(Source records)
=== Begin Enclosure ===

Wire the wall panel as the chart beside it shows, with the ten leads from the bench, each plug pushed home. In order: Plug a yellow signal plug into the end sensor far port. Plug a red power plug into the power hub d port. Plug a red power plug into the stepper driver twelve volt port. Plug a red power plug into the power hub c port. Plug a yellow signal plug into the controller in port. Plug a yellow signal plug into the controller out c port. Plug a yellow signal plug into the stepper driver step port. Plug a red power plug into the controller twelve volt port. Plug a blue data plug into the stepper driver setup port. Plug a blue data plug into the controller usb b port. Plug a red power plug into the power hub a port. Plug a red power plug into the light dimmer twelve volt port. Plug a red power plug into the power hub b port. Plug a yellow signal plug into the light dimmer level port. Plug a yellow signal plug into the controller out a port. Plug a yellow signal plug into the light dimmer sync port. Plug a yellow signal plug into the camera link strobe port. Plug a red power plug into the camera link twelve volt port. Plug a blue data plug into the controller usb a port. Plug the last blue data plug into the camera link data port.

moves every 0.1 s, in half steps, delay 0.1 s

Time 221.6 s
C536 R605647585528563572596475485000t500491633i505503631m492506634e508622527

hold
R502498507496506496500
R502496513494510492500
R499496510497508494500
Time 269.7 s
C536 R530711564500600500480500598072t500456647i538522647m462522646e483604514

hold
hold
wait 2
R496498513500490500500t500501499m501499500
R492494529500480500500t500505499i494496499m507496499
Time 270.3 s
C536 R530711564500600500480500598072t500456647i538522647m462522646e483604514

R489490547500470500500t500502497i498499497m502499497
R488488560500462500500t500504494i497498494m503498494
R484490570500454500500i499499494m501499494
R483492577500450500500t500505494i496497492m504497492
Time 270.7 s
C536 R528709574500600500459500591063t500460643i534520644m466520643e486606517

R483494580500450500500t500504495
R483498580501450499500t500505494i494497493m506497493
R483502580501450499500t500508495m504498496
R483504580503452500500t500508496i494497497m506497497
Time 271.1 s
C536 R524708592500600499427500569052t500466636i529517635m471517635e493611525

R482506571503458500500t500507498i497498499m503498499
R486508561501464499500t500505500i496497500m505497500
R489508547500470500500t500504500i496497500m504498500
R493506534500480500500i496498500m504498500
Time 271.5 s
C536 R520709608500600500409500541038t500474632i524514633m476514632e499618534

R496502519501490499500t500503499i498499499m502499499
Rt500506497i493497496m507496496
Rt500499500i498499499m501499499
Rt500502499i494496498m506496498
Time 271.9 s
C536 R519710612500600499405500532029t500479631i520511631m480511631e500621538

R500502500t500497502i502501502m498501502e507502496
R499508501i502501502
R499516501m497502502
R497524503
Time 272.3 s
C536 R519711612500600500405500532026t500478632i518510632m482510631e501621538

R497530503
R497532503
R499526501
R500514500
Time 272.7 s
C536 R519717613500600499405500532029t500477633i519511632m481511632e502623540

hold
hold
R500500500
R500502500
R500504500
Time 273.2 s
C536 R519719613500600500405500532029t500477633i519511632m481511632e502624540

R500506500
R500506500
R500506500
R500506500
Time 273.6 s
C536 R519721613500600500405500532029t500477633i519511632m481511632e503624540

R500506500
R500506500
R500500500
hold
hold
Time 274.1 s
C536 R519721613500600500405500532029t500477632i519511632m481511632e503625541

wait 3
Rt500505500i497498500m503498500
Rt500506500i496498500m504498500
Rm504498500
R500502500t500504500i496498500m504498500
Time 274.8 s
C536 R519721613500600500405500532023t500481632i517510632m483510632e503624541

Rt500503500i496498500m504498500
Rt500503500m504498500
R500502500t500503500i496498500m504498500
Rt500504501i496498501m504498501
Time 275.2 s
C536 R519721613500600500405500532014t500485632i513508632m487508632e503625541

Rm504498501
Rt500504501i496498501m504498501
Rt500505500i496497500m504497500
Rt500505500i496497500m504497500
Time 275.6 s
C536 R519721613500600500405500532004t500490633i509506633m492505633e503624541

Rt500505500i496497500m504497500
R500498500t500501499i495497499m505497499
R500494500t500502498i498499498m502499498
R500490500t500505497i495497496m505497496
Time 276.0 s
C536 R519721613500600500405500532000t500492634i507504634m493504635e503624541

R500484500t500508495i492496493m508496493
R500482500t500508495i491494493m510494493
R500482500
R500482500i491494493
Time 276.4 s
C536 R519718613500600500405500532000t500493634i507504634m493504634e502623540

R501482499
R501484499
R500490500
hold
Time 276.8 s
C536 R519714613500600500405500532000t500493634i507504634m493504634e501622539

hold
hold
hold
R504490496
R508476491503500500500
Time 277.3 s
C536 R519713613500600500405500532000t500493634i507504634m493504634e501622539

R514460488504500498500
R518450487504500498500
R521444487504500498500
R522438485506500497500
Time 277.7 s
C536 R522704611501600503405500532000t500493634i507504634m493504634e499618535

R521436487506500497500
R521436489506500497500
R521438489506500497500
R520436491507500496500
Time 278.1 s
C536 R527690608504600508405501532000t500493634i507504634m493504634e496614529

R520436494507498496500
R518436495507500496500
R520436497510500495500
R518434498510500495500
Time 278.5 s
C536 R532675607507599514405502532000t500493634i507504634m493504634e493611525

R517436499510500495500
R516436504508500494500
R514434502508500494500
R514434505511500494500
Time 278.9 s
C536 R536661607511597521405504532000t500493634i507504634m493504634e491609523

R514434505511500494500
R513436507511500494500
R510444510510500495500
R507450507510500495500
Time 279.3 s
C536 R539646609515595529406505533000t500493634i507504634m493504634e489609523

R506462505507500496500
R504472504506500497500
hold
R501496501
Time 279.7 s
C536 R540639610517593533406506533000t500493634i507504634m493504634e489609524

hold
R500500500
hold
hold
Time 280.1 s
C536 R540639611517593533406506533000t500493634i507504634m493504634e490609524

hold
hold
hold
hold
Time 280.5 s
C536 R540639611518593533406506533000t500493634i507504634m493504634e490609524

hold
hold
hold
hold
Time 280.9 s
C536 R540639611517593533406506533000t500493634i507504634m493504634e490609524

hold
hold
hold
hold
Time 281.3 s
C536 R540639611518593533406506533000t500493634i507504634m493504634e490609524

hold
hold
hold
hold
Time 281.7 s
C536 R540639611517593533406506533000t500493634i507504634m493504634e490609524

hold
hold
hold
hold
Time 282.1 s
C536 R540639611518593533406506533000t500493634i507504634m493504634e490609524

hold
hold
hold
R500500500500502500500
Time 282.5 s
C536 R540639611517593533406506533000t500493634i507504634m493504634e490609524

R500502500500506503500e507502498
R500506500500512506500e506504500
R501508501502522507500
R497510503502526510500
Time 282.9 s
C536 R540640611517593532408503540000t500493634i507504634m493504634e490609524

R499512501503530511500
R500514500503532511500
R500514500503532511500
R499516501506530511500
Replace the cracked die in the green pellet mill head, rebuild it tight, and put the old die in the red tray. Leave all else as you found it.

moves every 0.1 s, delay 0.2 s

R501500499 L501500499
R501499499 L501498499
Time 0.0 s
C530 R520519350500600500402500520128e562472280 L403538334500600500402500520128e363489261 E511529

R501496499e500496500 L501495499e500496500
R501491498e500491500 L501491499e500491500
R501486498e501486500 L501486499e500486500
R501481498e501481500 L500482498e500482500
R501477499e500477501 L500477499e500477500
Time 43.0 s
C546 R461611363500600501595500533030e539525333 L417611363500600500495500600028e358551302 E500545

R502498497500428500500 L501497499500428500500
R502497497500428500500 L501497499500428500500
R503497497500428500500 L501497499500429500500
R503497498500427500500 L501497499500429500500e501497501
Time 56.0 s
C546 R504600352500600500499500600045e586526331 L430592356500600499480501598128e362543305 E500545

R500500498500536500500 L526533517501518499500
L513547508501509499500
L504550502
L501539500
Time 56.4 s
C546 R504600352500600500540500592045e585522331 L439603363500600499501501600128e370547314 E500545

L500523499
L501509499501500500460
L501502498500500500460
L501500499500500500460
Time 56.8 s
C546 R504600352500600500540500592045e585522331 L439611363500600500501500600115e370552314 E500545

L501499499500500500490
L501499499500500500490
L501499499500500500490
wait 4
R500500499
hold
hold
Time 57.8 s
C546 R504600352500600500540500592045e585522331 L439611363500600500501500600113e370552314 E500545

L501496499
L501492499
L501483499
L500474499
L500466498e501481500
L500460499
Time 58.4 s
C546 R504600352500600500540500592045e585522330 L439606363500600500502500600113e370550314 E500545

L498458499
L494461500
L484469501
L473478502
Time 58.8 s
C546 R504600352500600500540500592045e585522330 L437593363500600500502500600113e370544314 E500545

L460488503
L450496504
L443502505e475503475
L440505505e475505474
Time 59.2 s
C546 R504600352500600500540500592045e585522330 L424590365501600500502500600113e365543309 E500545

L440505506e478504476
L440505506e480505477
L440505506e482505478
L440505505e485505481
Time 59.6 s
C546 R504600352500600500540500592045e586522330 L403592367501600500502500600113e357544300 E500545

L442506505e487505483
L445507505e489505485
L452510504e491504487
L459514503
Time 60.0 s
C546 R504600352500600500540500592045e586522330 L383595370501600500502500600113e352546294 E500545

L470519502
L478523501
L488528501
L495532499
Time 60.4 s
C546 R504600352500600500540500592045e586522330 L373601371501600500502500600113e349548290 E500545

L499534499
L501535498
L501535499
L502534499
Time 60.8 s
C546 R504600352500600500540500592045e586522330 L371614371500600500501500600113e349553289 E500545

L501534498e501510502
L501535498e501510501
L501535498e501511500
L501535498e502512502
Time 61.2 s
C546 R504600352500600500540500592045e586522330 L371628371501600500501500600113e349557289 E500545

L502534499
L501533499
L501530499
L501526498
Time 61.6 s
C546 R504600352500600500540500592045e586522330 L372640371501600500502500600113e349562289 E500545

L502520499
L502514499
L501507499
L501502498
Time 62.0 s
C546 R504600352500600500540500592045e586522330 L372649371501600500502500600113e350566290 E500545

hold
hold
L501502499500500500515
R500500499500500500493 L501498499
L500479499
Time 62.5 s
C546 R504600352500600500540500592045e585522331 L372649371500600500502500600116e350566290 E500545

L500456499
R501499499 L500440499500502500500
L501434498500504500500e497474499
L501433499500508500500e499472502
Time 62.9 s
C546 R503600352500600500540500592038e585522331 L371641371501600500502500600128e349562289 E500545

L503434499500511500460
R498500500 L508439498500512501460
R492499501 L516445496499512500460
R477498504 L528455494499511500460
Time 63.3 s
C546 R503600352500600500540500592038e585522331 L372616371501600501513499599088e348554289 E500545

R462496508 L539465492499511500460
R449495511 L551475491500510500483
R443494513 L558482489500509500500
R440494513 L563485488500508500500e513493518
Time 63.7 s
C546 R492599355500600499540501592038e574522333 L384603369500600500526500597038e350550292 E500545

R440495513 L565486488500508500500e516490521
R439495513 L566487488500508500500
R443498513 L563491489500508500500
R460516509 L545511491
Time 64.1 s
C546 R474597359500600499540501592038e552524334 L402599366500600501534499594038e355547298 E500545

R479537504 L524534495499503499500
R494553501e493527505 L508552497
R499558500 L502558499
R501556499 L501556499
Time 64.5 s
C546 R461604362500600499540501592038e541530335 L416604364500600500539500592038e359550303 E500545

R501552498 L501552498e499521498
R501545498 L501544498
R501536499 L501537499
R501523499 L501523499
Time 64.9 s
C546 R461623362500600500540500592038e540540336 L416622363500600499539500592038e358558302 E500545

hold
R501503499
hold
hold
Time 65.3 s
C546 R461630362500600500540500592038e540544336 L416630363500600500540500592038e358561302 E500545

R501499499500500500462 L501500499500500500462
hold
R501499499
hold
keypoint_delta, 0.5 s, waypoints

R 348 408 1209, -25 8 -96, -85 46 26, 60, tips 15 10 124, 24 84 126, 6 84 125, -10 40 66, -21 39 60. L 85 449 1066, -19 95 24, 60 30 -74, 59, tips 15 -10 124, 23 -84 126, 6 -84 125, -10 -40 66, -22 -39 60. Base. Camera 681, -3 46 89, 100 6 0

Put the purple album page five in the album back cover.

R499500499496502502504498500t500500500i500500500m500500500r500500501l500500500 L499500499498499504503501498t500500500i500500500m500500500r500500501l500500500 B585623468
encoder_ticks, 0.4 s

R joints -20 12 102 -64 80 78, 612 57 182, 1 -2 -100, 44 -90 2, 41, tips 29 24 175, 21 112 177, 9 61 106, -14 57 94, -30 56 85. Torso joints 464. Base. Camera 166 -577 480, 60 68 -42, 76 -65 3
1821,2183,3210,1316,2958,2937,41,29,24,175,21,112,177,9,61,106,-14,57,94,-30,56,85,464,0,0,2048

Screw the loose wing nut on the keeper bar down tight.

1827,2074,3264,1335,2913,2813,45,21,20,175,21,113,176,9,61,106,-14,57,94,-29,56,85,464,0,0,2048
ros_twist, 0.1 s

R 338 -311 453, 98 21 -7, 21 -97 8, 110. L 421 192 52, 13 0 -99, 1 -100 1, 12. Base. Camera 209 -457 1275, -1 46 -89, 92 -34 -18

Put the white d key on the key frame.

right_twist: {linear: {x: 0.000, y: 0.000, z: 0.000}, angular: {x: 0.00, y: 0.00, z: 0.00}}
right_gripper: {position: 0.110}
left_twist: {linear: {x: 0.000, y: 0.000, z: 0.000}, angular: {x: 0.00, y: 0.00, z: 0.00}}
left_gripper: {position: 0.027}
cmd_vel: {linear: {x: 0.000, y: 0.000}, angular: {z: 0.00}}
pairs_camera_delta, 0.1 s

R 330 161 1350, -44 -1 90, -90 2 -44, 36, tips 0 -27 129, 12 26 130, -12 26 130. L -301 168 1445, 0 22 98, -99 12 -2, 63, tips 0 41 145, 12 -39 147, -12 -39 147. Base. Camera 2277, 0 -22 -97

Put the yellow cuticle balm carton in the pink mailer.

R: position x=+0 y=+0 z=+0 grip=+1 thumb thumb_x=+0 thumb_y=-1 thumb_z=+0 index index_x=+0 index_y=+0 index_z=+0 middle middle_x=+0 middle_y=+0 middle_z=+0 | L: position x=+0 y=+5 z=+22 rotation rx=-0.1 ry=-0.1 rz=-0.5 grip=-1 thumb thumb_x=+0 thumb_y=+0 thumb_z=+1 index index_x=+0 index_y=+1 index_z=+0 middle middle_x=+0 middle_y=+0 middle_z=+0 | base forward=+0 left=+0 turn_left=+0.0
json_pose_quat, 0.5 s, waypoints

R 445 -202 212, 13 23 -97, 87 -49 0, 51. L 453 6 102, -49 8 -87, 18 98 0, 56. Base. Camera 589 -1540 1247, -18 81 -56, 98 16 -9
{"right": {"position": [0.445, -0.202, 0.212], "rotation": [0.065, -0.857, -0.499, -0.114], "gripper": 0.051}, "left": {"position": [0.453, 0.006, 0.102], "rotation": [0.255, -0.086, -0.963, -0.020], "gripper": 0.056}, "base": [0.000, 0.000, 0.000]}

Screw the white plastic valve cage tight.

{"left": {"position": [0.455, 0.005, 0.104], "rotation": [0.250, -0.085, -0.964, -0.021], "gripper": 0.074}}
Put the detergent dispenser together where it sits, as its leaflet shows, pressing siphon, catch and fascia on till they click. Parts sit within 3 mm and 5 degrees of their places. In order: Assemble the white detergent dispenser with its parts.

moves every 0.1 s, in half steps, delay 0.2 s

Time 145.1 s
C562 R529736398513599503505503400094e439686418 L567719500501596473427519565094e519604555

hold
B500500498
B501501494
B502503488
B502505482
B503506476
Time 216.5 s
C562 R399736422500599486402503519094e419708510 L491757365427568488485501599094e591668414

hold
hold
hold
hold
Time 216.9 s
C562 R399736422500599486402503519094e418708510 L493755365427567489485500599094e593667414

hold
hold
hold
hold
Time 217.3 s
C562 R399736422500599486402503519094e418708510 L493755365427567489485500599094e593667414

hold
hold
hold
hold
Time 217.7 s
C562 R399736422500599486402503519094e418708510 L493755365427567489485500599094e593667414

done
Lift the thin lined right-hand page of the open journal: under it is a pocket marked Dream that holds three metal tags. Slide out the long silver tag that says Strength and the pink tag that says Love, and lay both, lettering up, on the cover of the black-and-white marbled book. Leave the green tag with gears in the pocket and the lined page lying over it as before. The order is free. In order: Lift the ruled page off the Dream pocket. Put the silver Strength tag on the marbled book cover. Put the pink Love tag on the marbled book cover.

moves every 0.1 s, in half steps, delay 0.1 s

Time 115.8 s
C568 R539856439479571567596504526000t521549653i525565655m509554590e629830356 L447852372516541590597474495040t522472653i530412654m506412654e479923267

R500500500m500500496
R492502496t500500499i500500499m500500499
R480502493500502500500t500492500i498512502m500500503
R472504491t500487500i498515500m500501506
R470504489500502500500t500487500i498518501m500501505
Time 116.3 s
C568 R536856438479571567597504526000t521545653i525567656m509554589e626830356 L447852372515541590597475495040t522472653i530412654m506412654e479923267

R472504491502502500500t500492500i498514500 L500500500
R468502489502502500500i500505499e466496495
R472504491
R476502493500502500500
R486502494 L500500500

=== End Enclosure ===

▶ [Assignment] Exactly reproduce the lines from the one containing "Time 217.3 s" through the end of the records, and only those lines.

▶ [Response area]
Time 217.3 s
C562 R399736422500599486402503519094e418708510 L493755365427567489485500599094e593667414

hold
hold
hold
hold
Time 217.7 s
C562 R399736422500599486402503519094e418708510 L493755365427567489485500599094e593667414

done
Lift the thin lined right-hand page of the open journal: under it is a pocket marked Dream that holds three metal tags. Slide out the long silver tag that says Strength and the pink tag that says Love, and lay both, lettering up, on the cover of the black-and-white marbled book. Leave the green tag with gears in the pocket and the lined page lying over it as before. The order is free. In order: Lift the ruled page off the Dream pocket. Put the silver Strength tag on the marbled book cover. Put the pink Love tag on the marbled book cover.

moves every 0.1 s, in half steps, delay 0.1 s

Time 115.8 s
C568 R539856439479571567596504526000t521549653i525565655m509554590e629830356 L447852372516541590597474495040t522472653i530412654m506412654e479923267

R500500500m500500496
R492502496t500500499i500500499m500500499
R480502493500502500500t500492500i498512502m500500503
R472504491t500487500i498515500m500501506
R470504489500502500500t500487500i498518501m500501505
Time 116.3 s
C568 R536856438479571567597504526000t521545653i525567656m509554589e626830356 L447852372515541590597475495040t522472653i530412654m506412654e479923267

R472504491502502500500t500492500i498514500 L500500500
R468502489502502500500i500505499e466496495
R472504491
R476502493500502500500
R486502494 L500500500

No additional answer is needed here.